Una sola cosa es necesario: salvar el alma. Poco importa todo lo demás. Imitemos a los Santos. A su alrededor todos gritan: “Queremos la tierra”. Sólo ellos exclaman: “Queremos el Cielo”.
Un sacerdote suplicaba a un joven que volviera a la obediencia de sus padres y a las prácticas de la religión. El desgraciado inclinó la cabeza, y con voz confusa exclamó: “Quisiera ser perro”. “¿Qué dices? Replicó espantado el sacerdote. “Si fuese perro, haría el mal a mi gusto, sin remordimiento”

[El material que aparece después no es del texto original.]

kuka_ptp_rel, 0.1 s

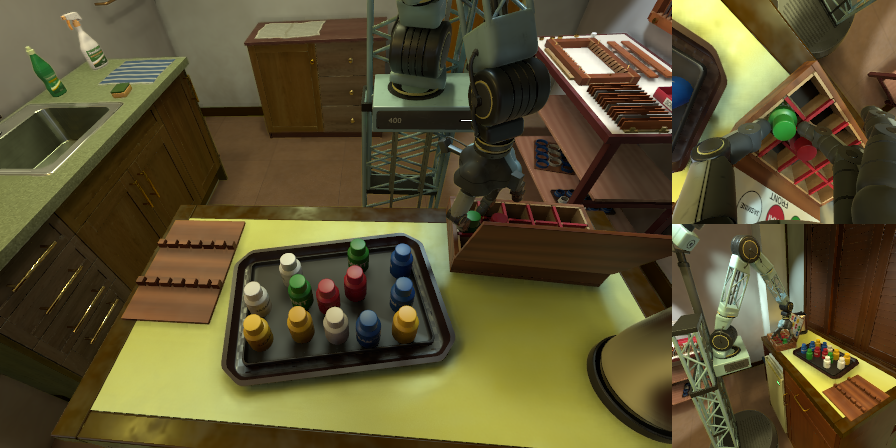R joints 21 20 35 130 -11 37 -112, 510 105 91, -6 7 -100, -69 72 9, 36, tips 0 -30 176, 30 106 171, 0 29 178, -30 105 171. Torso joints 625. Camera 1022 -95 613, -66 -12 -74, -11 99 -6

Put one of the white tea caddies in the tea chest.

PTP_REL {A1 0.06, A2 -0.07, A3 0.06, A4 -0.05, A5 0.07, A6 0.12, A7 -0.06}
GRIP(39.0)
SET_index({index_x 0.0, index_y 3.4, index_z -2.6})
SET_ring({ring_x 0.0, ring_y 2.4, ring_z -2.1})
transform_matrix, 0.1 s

¡Cuánta razón tenía este desgraciado muchacho! La conciencia deja oír su voz. Es preciso sofocarla. El muchacho sabía que el espíritu del perro no sobrevive. También el joven hubiera querido que su alma hubiera desaparecido con la muerte del cuerpo.
Pero no es honesto ni se nos permite engañarnos: tenemos un alma inmortal que, al morir, permanecerá o para la gloria o para confusión sempiterna.
Sabemos que esta doctrina choca contra las enseñanzas materialistas que impregnan toda la Tierra. Todo se contrae al bienestar corporal. A vivir que son dos días…Hoy, a diferencia de los grandes pensadores medievales, nadie recomienda la lectura del Kempis centrado en el alma. Hoy rezamos para la ecología, para la protección de los animales…Y ¿las almas? “Bah, contesta un entendido, de las almas ya se ocupa Dios. Nosotros los hombres debemos ocuparnos de la Tierra. A cada uno lo suyo…”
Lo dudo. No creo que la Iglesia católica fundada por el Espíritu Santo con los mimbres que dejó Jesús, Hijo de Dios, haya estado errada durante veinte siglos.